The stage is set for the entrance of Coltrane’s sax, a calligraphic
outline of a cat in black watercolor. “Here’s our kitten.
She’s the melody on top of everything. Watch her take some
giant steps across the page.” This is all very cool and the
sort of innovation we now expect from Raschka. Then comes the stroke
of genius: the performers mess up! The ensemble crashes in a heap,
so the narrator/director speaks to each in turn: “First of
all, raindrops, you were rushing . . . Your drops
were much too close together. Keep in mind, when you hear John Coltrane
playing, no matter how fast he’s going, he always sounds relaxed.
It’s as if he made time bigger.” The previous pages
showed jazz to the visually and emotionally oriented. Now the director’s
discussion — complete with an exact reproduction of the spread
where the problems started — throws light on the subject for
those who are verbally and analytically inclined. After hearing
the little pep talk, the quartet tries again and performs beautifully
to the end. “Bravo, everyone.” Like Coltrane, Raschka
is creating something deeply personal here that we don’t need
to understand fully to appreciate. Instead, he asks us to trust
our own understanding of raindrops, snowflakes, kittens, and music
to experience the book. Anyone who’s still intimidated by
jazz after giving this book a chance is probably just trying too
hard. Lolly Robinson
 
Paul B. Janeczko, selector A Kick in
the Head: An Everyday Guide to Poetic Forms; illus. by Chris
Raschka
Candlewick
Reviewed 5/05
Janeczko writes, “Knowing the rules makes poetry — like
sports — more fun, for the players and spectators alike.”

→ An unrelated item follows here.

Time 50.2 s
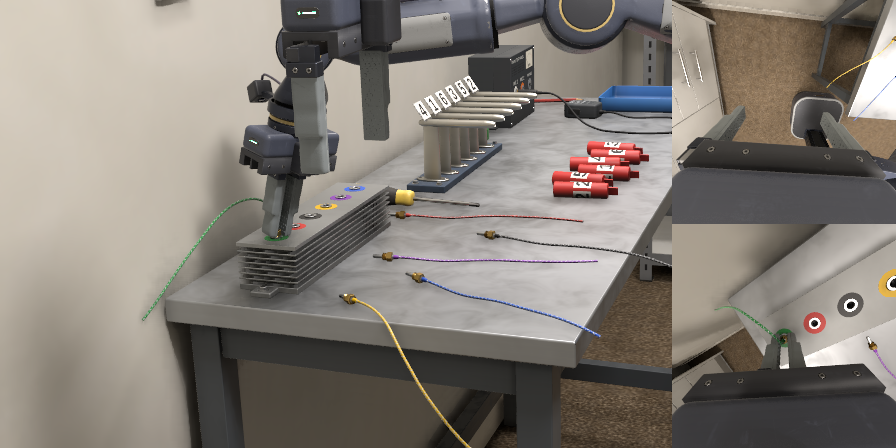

This smart new collection, assembled by the creators of A Poke
in the I (rev. 7/01), beautifully introduces the rules of poetry
on a variety of literary playing fields. The poems — ranging
from light verse (“Kitchen crickets make a din, / sending
taunts to chilly kin, / ‘You’re outside, but we got
in’”) to a Shakespearean sonnet (number twelve) and
an accompanying parody — are arranged by form, with tercet,
haiku, acrostic poem, limerick, roundel, double dactyl, epitaph,
and aubade among the twenty-nine included. Each poem appears along
with a small pictorial mnemonic (there’s an urn for ode, a
pair of birds for couplet) up in one corner of the page, an unobtrusive
sentence describing the form, and a bright, full-color illustration
that decorates but never dictates meaning. The back matter consists
of expanded notes on and explanations of each form. The title poem
(an example of concrete poetry, by Joan Bransfield Graham) proclaims
that “poetry jumpstarts…imagination”; this book
shows how that’s done. Betty Carter
 
Norton Juster
The Hello, Goodbye Window; illus. by Chris Raschka
di Capua/Hyperion
Reviewed 7/05
“Nanna and Poppy live in a big house in the middle of town.”

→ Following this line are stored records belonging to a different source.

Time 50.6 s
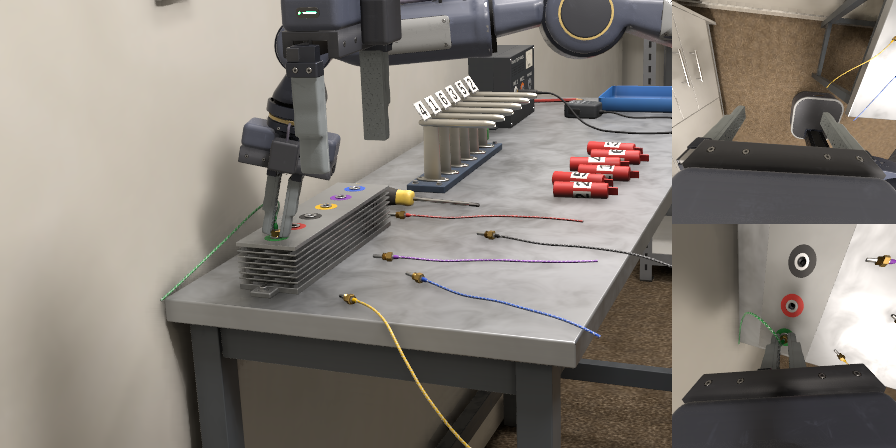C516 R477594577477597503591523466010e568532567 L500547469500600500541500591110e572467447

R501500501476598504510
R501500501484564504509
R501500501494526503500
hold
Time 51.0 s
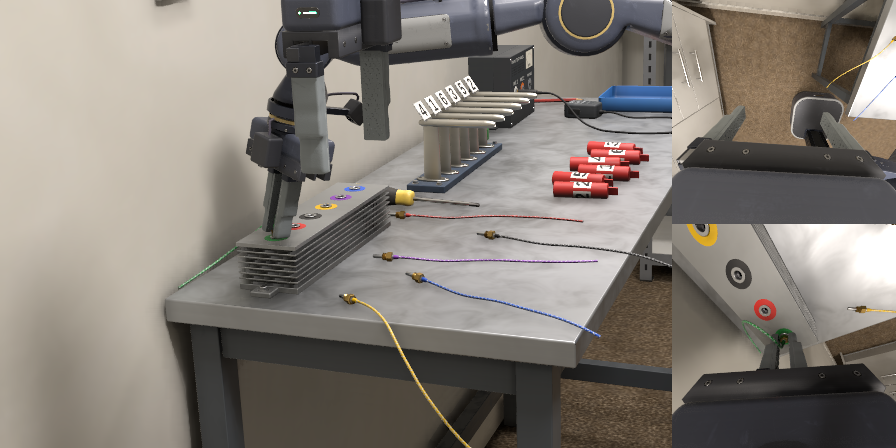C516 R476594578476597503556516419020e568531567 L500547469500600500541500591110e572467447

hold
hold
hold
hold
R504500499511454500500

In Juster’s paean to loving grandparents, the young narrator
relates the small, comforting routines she shares with her grandparents
when she visits, from coloring at the kitchen table to counting
stars with Nanna to finding all the raisins Poppy hides in her breakfast
oatmeal. The quiet, gently humorous first-person narrative presents
a very young child’s worldview (“when I get tired I . . .
take my nap and nothing happens until I get up”); occasionally,
an adult perspective intrudes (“You can be happy and sad at
the same time, you know. It just happens that way sometimes”).
The familial love that is Juster’s subtext finds overt expression,
spectacularly, in Raschka’s illustrations — lush mixed-media
creations saturated in watercolor and pastel crayon and set off
perfectly by white space. In paintings that are freewheeling yet
controlled, Raschka incorporates tight circular scribbles (for the
little girl’s and Nanna’s hair, for bushes, for clouds),
solid shapes (for furniture, for floors); thick strokes of watercolor
(for trees, for the door that separates the little girl and her
grandparents when her parents come to take her home); and a black
line that outlines occasional objects — everything from Poppy’s
glasses to electrical outlets to a flower Nanna picks. A varied
layout, balancing exterior and interior landscapes with smaller
character vignettes, helps sustain the book’s energy. Say
hello to Raschka at the top of his form. M.V.P.